Ivan Kryven, Susanna Röblitz, Christof Schütte

Abstract

The chemical master equation is the fundamental equation of stochastic chemical kinetics. This differential-difference equation describes temporal evolution of the probability density function for states of a chemical system. A state of the system, usually encoded as a vector, represents the number of entities or copy numbers of interacting species, which are changing according to a list of possible reactions. It is often the case, especially when the state vector is high-dimensional, that the number of possible states the system may occupy is too large to be handled computationally. One way to get around this problem is to consider only those states that are associated with probabilities that are greater than a certain threshold level. We introduce an algorithm that significantly reduces computational resources and is especially powerful when dealing with multi-modal distributions. The algorithm is built according to two key principles. Firstly, when performing time integration, the algorithm keeps track of the subset of states with significant probabilities (essential support). Secondly, the probability distribution that solves the equation is parametrised with a small number of coefficients using collocation on Gaussian radial basis functions. The system of basis functions is chosen in such a way that the solution is approximated only on the essential support instead of the whole state space.
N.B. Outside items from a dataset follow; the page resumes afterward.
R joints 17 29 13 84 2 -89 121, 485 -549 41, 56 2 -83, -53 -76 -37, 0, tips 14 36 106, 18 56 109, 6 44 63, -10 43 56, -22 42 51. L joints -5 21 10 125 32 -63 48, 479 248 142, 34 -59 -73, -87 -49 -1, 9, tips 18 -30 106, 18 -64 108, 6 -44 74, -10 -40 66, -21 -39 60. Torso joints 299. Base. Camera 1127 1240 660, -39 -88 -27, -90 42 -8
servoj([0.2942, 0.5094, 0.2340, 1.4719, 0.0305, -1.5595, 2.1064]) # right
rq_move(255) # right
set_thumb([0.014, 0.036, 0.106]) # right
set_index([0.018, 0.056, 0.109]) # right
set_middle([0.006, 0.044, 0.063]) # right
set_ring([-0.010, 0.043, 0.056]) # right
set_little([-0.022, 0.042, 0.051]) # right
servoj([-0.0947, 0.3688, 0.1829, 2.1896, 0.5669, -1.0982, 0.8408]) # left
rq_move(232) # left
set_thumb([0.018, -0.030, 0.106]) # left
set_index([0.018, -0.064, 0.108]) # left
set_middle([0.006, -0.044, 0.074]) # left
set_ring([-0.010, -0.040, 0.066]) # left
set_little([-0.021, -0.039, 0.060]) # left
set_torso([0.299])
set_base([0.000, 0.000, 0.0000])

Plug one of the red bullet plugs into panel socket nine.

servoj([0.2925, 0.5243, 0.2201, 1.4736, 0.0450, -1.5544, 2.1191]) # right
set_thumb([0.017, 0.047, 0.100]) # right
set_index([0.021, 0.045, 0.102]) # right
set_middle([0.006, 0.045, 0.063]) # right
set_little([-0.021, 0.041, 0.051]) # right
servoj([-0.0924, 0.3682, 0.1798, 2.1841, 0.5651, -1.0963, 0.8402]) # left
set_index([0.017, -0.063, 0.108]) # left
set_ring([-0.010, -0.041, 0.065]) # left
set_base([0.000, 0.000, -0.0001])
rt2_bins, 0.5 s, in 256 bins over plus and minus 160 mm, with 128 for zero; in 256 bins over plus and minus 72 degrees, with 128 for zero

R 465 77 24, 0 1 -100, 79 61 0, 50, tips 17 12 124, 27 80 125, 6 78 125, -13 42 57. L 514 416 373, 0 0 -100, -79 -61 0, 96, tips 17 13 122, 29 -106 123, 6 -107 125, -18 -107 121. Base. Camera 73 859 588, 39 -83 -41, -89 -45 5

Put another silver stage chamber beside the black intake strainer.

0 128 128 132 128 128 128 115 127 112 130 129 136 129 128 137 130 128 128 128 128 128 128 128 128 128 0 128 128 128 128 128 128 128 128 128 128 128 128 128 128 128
In order to demonstrate the effectiveness of the method, we consider four application examples: a) the self-regulating gene model, b) the 2-dimensional bistable toggle switch, c) a generalisation of the bistable switch to a 3-dimensional tristable problem, and d) a 3-dimensional cell differentiation model that, depending on parameter values, may operate in bistable or tristable modes. In all multidimensional examples the manifold containing the system states with significant probabilities undergoes drastic transformations over time. This fact makes the examples especially challenging for numerical methods. The proposed method is a new numerical approach permitting to approximately solve a wide range of problems that have been hard to tackle until now. A full representation of multi-dimensional distributions is recovered. The method is especially attractive when dealing with models that yield solutions of a complex structure, for instance, featuring multi-stability.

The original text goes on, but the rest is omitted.